К страданиям и лишениям первых военных лет добавилась личная катастрофа: попытки совместить творчество с нормами бюргерского уклада жизни окончились крахом, «дом надежд» стал домом кошмаров. «Господи, что это за мир, в котором нельзя быть порядочным человеком, не став неврастеником», — пишет он в одном из писем в 1916 году. Депрессия, душевный кризис привели его на грань психического заболевания и обернулись обязательным сначала для него, а позже и для его жены длительным лечением. В 1916 году Гессе проходит в Люцерне курс психоанализа у доктора
И. Б. Ланга, ученика К. Г. Юнга. И именно в этот момент наибольшего смятения Гессе начинает всерьез заниматься рисованием, чтобы противопоставить деструктивным силам конструктивное начало внутренней сосредоточенности.
Имеются многочисленные свидетельства тому, с каким колоссальным упорством и усердиемовладевал онсамостоятельно навыками рисования. В его архиве сохранились коробки, туго набитые бесчисленными рождественскими открытками для военнопленных, на обороте которых он неутомимо отрабатывал технику композиции, приемы перспективы и контрастного использования красок.
Сохранилось приблизительно три тысячи акварельных работ Гессе. Среди них есть и крупноформатные, некоторые из них были включены в отдельные издания самим Гессе в качестве иллюстраций к литературным текстам, другие были собраны в акварельные альбомы — их он дарил друзьям, какие-то работы экспонировались на выставках, какие-то были опубликованы значительно позже, уже в посмертных изданиях. Известны и миниатюрные рисунки — заставки к личным письмам.

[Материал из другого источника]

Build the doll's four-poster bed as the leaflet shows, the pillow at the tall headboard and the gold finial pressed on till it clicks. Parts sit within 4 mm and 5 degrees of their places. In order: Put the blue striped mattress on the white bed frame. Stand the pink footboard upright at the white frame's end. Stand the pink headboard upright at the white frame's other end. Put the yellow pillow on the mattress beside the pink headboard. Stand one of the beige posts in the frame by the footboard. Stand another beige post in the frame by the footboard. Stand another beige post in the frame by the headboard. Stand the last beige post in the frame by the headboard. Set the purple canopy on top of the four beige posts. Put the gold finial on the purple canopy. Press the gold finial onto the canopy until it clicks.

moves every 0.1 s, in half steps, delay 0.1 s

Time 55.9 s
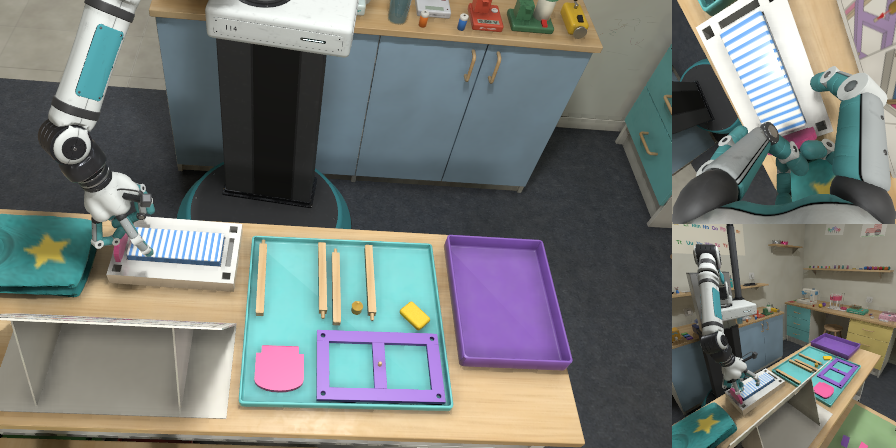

Существуют также подготовленные Гессе особые иллюстрированные рукописные и машинописные издания циклов стихов. Они состояли, как правило, из тринадцати сложенных вдвое листов бумаги ручной выделки, на которых размещались двенадцать стихотворений и столько же акварелей. Самодельные книжки-альбомы Гессе начал выпускать еще во время Первой мировой войны, когда после первых поражений Германии после первых поражений Германии средств для благотворительной деятельности, для оказания помощи военнопленным стало катастрофически не хватать. Эти рукописные издания Гессе предлагал купить коллекционерам, меценатам и своим почитателям, чтобы финансировать отправку тысяч книг и посылок в лагеря военнопленных. В период послевоенной инфляции, кульминация которой пришлась на 1923 год, когда Гессе сам испытывал жесточайшую нужду, такие книжки составляли почти единственную статью его личных доходов. И позднее, вплоть до последних лет жизни, Гессе готовил подобные издания с иллюстрациями, чтобы на деньги, вырученные от их продажи, поддерживать бедствующих друзей, знакомых, коллег.
В своих акварельных рисунках Гессе увековечил главным образом пейзажи в окрестностях деревни Монтаньола, расположенной в южно-швейцарском кантоне Тессин близ озера Лугано, у самой границы с Италией, где он жил с 1919 года и до конца жизни и которую считал второй родиной — «предопределенной ему, его желанным убежищем». «Никто сильнее, образнее, пламеннее не рисовал Тессин, чем Гессе», — писал современник Гессе лейпцигский литературный критик Генрих Виганд. Возможно, своеобразие этого края когда-то будет восприниматься глазами Гессе, через его видение, как сегодня, к примеру, пейзажи Прованса заставляют вспомнить картины Ван Гога и Сезанна.
После первых еще неловких по технике бернских и локарнских пейзажей — бледных и осторожных в тонах, педантически точных в передаче деталей, Гессе довольно быстро — приблизительно за три года — нашел свой собственный стиль в особой интенсивной оптимистической красочности и некоторой отчужденности от реальности, в особом музыкальном созвучии изобразительных планов, зрительных деталей. При всей неповторимости почерка в работах Гессе все же ощущается несомненная перекличка со стилем и мировосприятием экспрессионизма с энтузиастическим новаторством молодых художников, которое было близко ему и было тонко уловлено и осмыслено Гессе-литератором в повести «Последнее лето Клингзора» — во многом автобиографической.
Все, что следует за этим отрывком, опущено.